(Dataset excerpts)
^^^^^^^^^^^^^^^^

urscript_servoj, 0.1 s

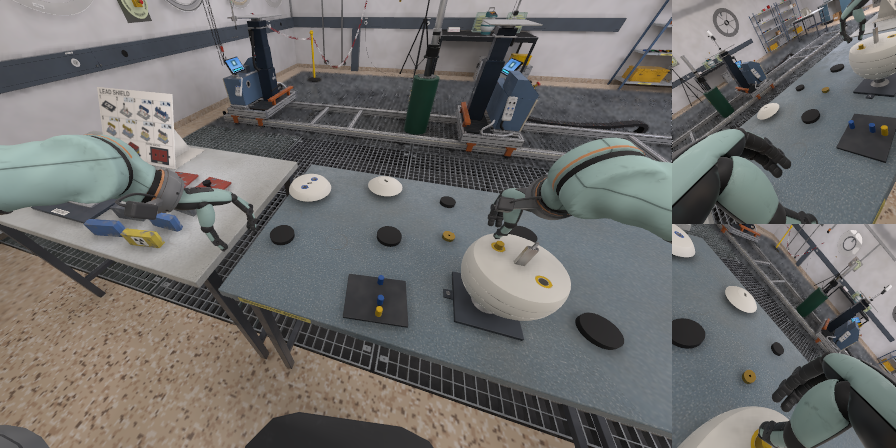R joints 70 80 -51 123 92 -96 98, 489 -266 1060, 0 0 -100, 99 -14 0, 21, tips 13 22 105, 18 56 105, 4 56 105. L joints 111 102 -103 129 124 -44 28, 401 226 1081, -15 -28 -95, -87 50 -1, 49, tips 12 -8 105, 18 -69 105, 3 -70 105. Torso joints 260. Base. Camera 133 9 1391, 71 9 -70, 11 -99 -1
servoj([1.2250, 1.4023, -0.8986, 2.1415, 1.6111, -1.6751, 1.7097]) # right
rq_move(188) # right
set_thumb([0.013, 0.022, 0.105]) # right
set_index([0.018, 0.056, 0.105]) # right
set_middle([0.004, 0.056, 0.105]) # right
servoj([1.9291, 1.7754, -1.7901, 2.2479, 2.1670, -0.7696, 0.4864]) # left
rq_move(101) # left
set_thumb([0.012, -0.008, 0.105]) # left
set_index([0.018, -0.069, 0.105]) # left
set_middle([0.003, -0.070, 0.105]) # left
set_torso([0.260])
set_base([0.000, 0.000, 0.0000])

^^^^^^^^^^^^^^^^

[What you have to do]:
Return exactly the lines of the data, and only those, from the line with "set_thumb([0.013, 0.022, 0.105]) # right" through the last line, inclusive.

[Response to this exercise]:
set_thumb([0.013, 0.022, 0.105]) # right
set_index([0.018, 0.056, 0.105]) # right
set_middle([0.004, 0.056, 0.105]) # right
servoj([1.9291, 1.7754, -1.7901, 2.2479, 2.1670, -0.7696, 0.4864]) # left
rq_move(101) # left
set_thumb([0.012, -0.008, 0.105]) # left
set_index([0.018, -0.069, 0.105]) # left
set_middle([0.003, -0.070, 0.105]) # left
set_torso([0.260])
set_base([0.000, 0.000, 0.0000])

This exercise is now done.